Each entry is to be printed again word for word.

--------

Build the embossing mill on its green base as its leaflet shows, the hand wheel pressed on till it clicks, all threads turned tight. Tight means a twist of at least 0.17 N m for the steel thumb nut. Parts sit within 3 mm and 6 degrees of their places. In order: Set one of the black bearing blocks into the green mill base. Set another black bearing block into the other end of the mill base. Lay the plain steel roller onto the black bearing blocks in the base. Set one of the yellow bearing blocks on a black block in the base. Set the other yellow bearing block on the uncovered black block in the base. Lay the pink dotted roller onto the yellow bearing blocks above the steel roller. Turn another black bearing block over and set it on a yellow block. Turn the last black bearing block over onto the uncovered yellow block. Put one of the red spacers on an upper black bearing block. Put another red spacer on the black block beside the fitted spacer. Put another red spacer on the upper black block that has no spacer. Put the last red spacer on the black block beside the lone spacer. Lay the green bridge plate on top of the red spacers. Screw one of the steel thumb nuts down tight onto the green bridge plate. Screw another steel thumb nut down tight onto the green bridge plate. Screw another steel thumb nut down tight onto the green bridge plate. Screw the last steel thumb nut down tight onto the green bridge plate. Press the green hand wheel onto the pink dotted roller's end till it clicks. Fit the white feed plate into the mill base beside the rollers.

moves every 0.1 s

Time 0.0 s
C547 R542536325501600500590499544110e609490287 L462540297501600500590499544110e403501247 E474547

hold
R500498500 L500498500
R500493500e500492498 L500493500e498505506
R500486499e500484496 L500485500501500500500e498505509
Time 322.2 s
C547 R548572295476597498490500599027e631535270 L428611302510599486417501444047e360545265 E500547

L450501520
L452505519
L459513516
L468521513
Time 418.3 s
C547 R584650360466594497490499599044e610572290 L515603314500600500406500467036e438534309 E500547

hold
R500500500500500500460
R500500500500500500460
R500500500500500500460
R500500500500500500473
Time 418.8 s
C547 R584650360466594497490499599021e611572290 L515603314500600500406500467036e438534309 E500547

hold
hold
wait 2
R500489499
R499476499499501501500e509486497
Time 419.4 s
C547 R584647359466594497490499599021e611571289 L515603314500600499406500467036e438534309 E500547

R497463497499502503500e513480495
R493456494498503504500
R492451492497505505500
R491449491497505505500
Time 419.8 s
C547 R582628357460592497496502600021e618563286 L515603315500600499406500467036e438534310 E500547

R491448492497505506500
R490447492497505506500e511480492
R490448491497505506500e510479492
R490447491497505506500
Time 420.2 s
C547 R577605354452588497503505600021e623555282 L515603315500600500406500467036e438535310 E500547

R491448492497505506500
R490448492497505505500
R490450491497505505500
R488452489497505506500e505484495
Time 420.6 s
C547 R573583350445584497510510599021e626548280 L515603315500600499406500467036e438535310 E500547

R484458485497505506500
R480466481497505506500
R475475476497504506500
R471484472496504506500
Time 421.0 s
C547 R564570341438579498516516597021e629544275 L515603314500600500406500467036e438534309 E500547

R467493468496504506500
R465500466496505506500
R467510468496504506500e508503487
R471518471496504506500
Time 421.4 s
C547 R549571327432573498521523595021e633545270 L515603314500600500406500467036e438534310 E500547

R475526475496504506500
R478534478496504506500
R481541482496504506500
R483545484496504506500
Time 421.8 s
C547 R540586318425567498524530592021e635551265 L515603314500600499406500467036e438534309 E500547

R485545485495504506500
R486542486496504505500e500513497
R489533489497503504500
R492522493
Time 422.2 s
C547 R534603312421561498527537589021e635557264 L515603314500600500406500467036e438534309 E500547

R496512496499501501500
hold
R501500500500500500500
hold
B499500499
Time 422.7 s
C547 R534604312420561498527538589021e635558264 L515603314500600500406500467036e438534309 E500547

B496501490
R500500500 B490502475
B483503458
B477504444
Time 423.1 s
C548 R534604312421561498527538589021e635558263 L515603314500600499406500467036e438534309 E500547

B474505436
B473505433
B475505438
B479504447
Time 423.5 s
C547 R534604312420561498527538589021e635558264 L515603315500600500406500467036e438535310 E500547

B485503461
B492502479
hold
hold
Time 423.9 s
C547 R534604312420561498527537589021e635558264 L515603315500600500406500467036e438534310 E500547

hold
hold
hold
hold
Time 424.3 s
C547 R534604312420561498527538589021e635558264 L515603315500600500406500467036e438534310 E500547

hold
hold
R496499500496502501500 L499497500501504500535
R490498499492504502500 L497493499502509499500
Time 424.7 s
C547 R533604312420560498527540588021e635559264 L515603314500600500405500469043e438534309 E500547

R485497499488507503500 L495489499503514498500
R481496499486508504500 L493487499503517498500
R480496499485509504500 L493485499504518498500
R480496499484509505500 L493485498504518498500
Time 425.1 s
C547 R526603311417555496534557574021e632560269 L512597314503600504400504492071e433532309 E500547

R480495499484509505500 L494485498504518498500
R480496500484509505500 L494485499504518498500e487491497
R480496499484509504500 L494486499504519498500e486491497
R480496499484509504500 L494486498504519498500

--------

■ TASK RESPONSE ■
Build the embossing mill on its green base as its leaflet shows, the hand wheel pressed on till it clicks, all threads turned tight. Tight means a twist of at least 0.17 N m for the steel thumb nut. Parts sit within 3 mm and 6 degrees of their places. In order: Set one of the black bearing blocks into the green mill base. Set another black bearing block into the other end of the mill base. Lay the plain steel roller onto the black bearing blocks in the base. Set one of the yellow bearing blocks on a black block in the base. Set the other yellow bearing block on the uncovered black block in the base. Lay the pink dotted roller onto the yellow bearing blocks above the steel roller. Turn another black bearing block over and set it on a yellow block. Turn the last black bearing block over onto the uncovered yellow block. Put one of the red spacers on an upper black bearing block. Put another red spacer on the black block beside the fitted spacer. Put another red spacer on the upper black block that has no spacer. Put the last red spacer on the black block beside the lone spacer. Lay the green bridge plate on top of the red spacers. Screw one of the steel thumb nuts down tight onto the green bridge plate. Screw another steel thumb nut down tight onto the green bridge plate. Screw another steel thumb nut down tight onto the green bridge plate. Screw the last steel thumb nut down tight onto the green bridge plate. Press the green hand wheel onto the pink dotted roller's end till it clicks. Fit the white feed plate into the mill base beside the rollers.

moves every 0.1 s

Time 0.0 s
C547 R542536325501600500590499544110e609490287 L462540297501600500590499544110e403501247 E474547

hold
R500498500 L500498500
R500493500e500492498 L500493500e498505506
R500486499e500484496 L500485500501500500500e498505509
Time 322.2 s
C547 R548572295476597498490500599027e631535270 L428611302510599486417501444047e360545265 E500547

L450501520
L452505519
L459513516
L468521513
Time 418.3 s
C547 R584650360466594497490499599044e610572290 L515603314500600500406500467036e438534309 E500547

hold
R500500500500500500460
R500500500500500500460
R500500500500500500460
R500500500500500500473
Time 418.8 s
C547 R584650360466594497490499599021e611572290 L515603314500600500406500467036e438534309 E500547

hold
hold
wait 2
R500489499
R499476499499501501500e509486497
Time 419.4 s
C547 R584647359466594497490499599021e611571289 L515603314500600499406500467036e438534309 E500547

R497463497499502503500e513480495
R493456494498503504500
R492451492497505505500
R491449491497505505500
Time 419.8 s
C547 R582628357460592497496502600021e618563286 L515603315500600499406500467036e438534310 E500547

R491448492497505506500
R490447492497505506500e511480492
R490448491497505506500e510479492
R490447491497505506500
Time 420.2 s
C547 R577605354452588497503505600021e623555282 L515603315500600500406500467036e438535310 E500547

R491448492497505506500
R490448492497505505500
R490450491497505505500
R488452489497505506500e505484495
Time 420.6 s
C547 R573583350445584497510510599021e626548280 L515603315500600499406500467036e438535310 E500547

R484458485497505506500
R480466481497505506500
R475475476497504506500
R471484472496504506500
Time 421.0 s
C547 R564570341438579498516516597021e629544275 L515603314500600500406500467036e438534309 E500547

R467493468496504506500
R465500466496505506500
R467510468496504506500e508503487
R471518471496504506500
Time 421.4 s
C547 R549571327432573498521523595021e633545270 L515603314500600500406500467036e438534310 E500547

R475526475496504506500
R478534478496504506500
R481541482496504506500
R483545484496504506500
Time 421.8 s
C547 R540586318425567498524530592021e635551265 L515603314500600499406500467036e438534309 E500547

R485545485495504506500
R486542486496504505500e500513497
R489533489497503504500
R492522493
Time 422.2 s
C547 R534603312421561498527537589021e635557264 L515603314500600500406500467036e438534309 E500547

R496512496499501501500
hold
R501500500500500500500
hold
B499500499
Time 422.7 s
C547 R534604312420561498527538589021e635558264 L515603314500600500406500467036e438534309 E500547

B496501490
R500500500 B490502475
B483503458
B477504444
Time 423.1 s
C548 R534604312421561498527538589021e635558263 L515603314500600499406500467036e438534309 E500547

B474505436
B473505433
B475505438
B479504447
Time 423.5 s
C547 R534604312420561498527538589021e635558264 L515603315500600500406500467036e438535310 E500547

B485503461
B492502479
hold
hold
Time 423.9 s
C547 R534604312420561498527537589021e635558264 L515603315500600500406500467036e438534310 E500547

hold
hold
hold
hold
Time 424.3 s
C547 R534604312420561498527538589021e635558264 L515603315500600500406500467036e438534310 E500547

hold
hold
R496499500496502501500 L499497500501504500535
R490498499492504502500 L497493499502509499500
Time 424.7 s
C547 R533604312420560498527540588021e635559264 L515603314500600500405500469043e438534309 E500547

R485497499488507503500 L495489499503514498500
R481496499486508504500 L493487499503517498500
R480496499485509504500 L493485499504518498500
R480496499484509505500 L493485498504518498500
Time 425.1 s
C547 R526603311417555496534557574021e632560269 L512597314503600504400504492071e433532309 E500547

R480495499484509505500 L494485498504518498500
R480496500484509505500 L494485499504518498500e487491497
R480496499484509504500 L494486499504519498500e486491497
R480496499484509504500 L494486498504519498500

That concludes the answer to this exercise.